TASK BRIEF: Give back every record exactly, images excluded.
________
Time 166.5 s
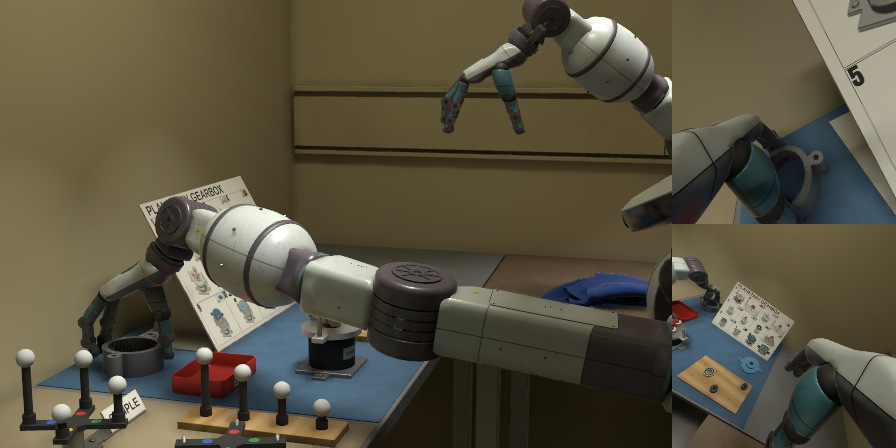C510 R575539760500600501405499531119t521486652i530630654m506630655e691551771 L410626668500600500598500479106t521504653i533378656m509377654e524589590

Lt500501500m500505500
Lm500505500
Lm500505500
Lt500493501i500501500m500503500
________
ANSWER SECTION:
Time 166.5 s
C510 R575539760500600501405499531119t521486652i530630654m506630655e691551771 L410626668500600500598500479106t521504653i533378656m509377654e524589590

Lt500501500m500505500
Lm500505500
Lm500505500
Lt500493501i500501500m500503500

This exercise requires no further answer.